In the recently published case Samantha B. et al. v. Aurora Vista Del Mar, LLC, et al.[i], the Second District Court of Appeal held Civil Code section 3333.2, known as the Medical Injury Compensation Reform Act of 1975 (MICRA), was inapplicable to plaintiffs’ causes of action under the Elder Abuse and Dependent Adult Civil Protection Act (Elder Abuse Act).  The Court of Appeal therefore upheld a verdict of more than $13 million in non-economic and punitive damages against defendants’ acute psychiatric hospital and hospital management company.

 

Clear and Convincing Evidence of Reckless Neglect Found in an Acute Psychiatric Hospital

The Court of Appeal found clear and convincing evidence both Aurora Vista Del Mar, LLC (“Aurora Vista”) and its management company, Signature Healthcare Services, LLC (“Signature”) recklessly neglected the plaintiff patients.  Defendants used substandard policies and procedures which exposed patients to sexual predation by: hiring unlicensed mental health staff, such as the employee who raped the plaintiffs; by “understaffing” Aurora Vista; and by failing to protect the plaintiffs from sexual predation[ii].  Signature set these policies, which made sexual predation almost inevitable.[iii]

 

Apportionment of Fault, Non-Economic and Punitive Damage Award Upheld

The jury allocated 35 percent of the fault of the fault to the sexual predator, 35 percent to Aurora Vista, and 30 percent to Signature.[iv]  The jury also awarded $13.25 million in non-economic damages to the three plaintiff patients and $150,000 in punitive damages against Aurora Vista and Signature.[v]  The Court of Appeal disagreed with defendants that plaintiffs’ damages were excessive because there was ample evidence to support such damages and because the damage limitation in MICRA does not apply to living plaintiffs under the Elder Abuse Act.[vi]  The Court of Appeal also disagreed that the allocation of fault was improper.

 

How Can We Fight Such Nuclear Verdicts®?

This nuclear verdict underscores the importance of defusing jury anger in all phases of litigation.  How do we do that?  From the outset of litigation, defense attorneys should interview their corporate client’s staff and identify the staff members who can persuasively tell the client’s story.  Who can humanize the corporate client by telling the jury about all the good care they provided to the plaintiffs?  This person or persons should be prepared to tell a story of hopeful optimism; the story not of perfect care in an impossible and unreasonable world, but of the staff’s best efforts to provide conscientious care to plaintiff in the real world.  The defense must tell this story in a way which will resonate with the jury, and it must be more plausible and encouraging than the plaintiff’s story.

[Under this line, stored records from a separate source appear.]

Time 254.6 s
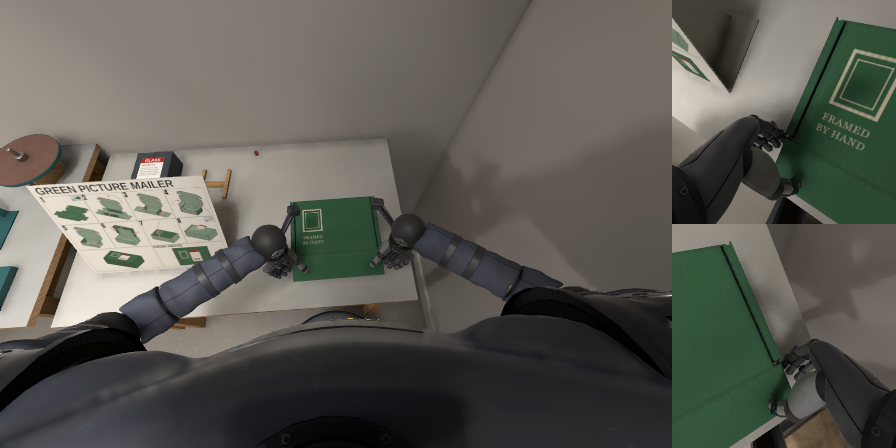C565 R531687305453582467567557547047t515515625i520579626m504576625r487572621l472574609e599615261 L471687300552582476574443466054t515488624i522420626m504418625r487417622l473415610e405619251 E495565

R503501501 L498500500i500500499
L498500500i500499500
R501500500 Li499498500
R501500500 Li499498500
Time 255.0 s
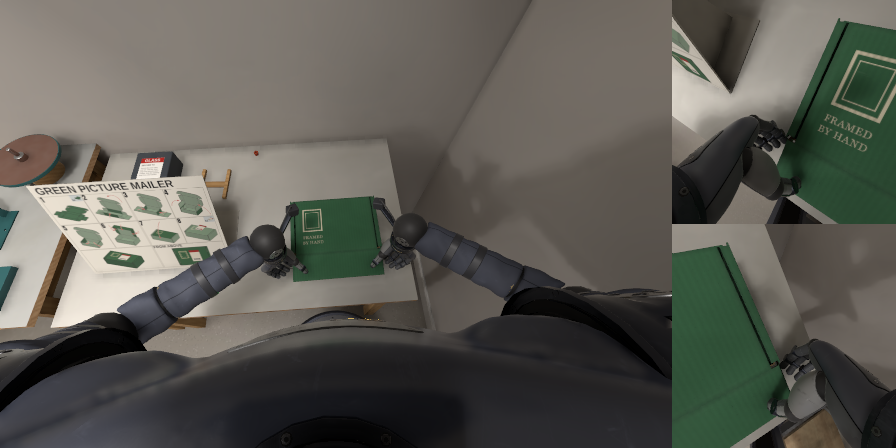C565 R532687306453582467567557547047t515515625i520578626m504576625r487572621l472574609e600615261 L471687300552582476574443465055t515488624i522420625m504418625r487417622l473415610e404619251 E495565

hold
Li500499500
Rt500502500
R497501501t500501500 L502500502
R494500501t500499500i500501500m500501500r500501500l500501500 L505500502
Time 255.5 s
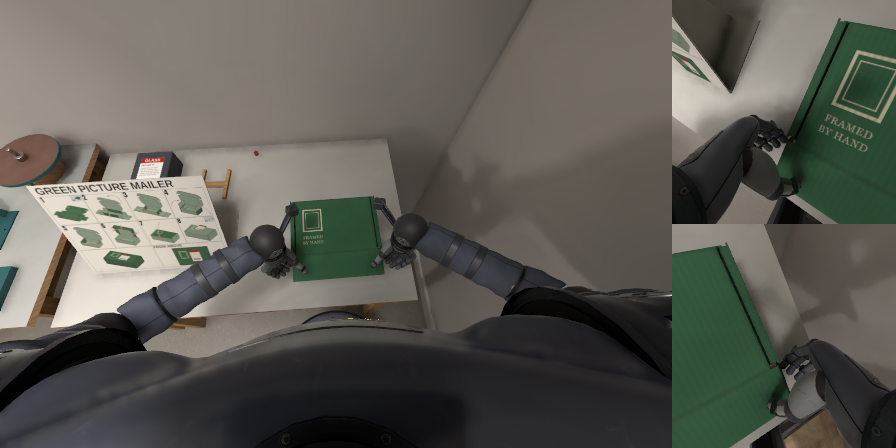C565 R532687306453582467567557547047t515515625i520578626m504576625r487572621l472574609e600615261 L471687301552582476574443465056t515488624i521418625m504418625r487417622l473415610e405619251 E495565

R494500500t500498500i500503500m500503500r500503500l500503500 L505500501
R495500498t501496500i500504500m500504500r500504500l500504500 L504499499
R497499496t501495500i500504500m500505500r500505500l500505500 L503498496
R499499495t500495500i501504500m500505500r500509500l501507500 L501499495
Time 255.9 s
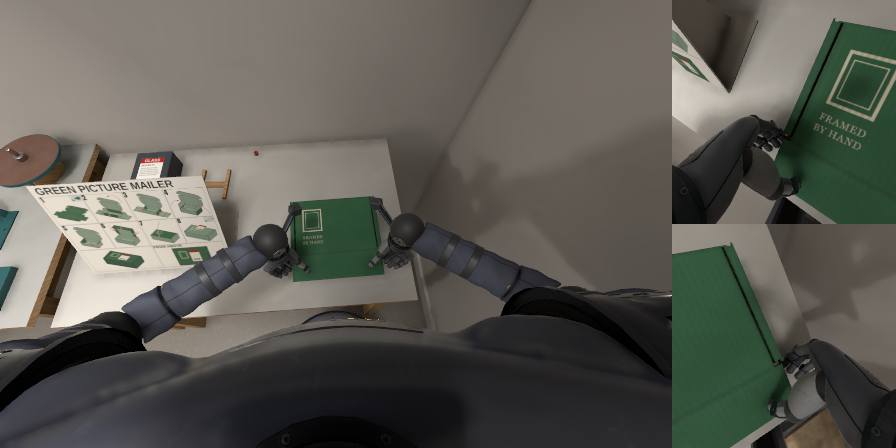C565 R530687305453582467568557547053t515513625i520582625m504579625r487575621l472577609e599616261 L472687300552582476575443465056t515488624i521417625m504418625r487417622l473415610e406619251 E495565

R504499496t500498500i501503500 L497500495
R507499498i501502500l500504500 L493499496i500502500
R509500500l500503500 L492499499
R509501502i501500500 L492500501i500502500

Defense attorneys should also prepare their client to accept responsibility for something relevant.  Not responsibility for plaintiff’s multi-million dollar claim for damages, or for committing the torts alleged by plaintiff, but for something of consequence.  Perhaps the client can accept responsibility for providing custodial care to the elderly or dependent plaintiff using its best efforts, or for supervising the plaintiff regularly to protect them from an injurious fall.  Should the client’s staff agree to providing perfect custodial care to plaintiff or to preventing plaintiff from ever falling?  No!  This is plaintiff’s story; a story of perfect care in an impossible and unreasonable world.  Instead, the defense must show they care about the plaintiff and plaintiff’s well-being in the real world.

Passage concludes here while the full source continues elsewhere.